I've noted that NUMALGEBRA (⇒), or ALGEBRA (⇐), in general, cannot be adequately defined without the notion of SETS. The SOLUTION to an ALGEBRAIC PROBLEM -- whatever the ALGEBRA (⇐) -- is a SET OF MEMBERS, each ELEMENT SATISFYING THE CONDITION OF THE PROBLEM. But I don't know where you will find this today in any text, article, paper, etc.
Curiouser and curioser (as Alice said), you find it in ancient Egyptian hieroglypics on clay or papyrus.

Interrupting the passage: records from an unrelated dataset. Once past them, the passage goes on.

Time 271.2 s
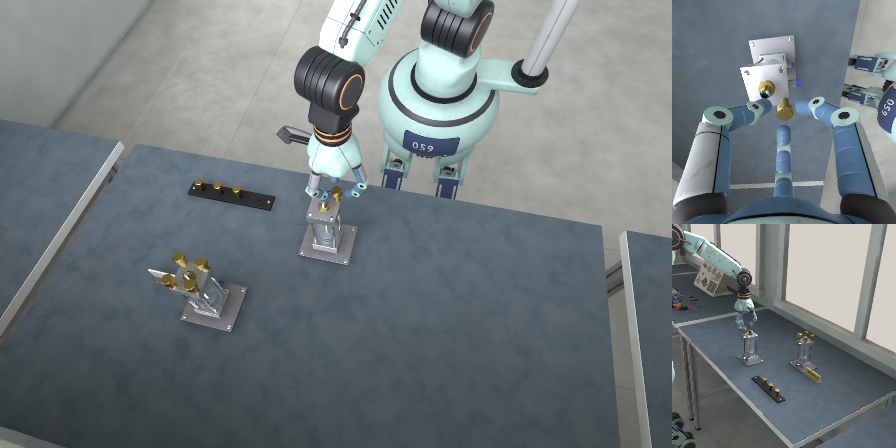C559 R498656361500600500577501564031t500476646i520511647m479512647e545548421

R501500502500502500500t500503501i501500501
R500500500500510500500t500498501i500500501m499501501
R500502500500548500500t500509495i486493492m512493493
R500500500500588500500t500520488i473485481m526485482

The Egyptian word was "aha", meaning "heap". So, the "backwards" number or numbers sought by Egyptian priests (to understand the future from the past) was a member of a heap or a set.
We know this from the Rhind Papyrus (circa 1650 B.C.) in The British Museum in London. Here is a translation of one of its "aha" problems:
"Problem 24: A quantity and its 1/7 added together become 19. What is the quantity?Assume 7. 1 1/7 of 7 is 8. As many times as 8 must be multiplied to give 19, so many times 7 must be multiplied to give the required number."
This is "rhetorical algebra" -- the first stage of algebra (⇐) formulated in words. In the second stage, "syncopated algebra", Latin words were abbreviated, such as eq for "equus", Latin for "equal.
In third stage "symbolic algebra", we can write:
x + x/7 = 19 → 8x/7 = 19 → 8x = 7 · 19 = 133 → 8x = 133 → x = 133/8. Proof: 133/8 + 133/(7 · 8) = 133/8 + 19/8 = 152/8 = 19.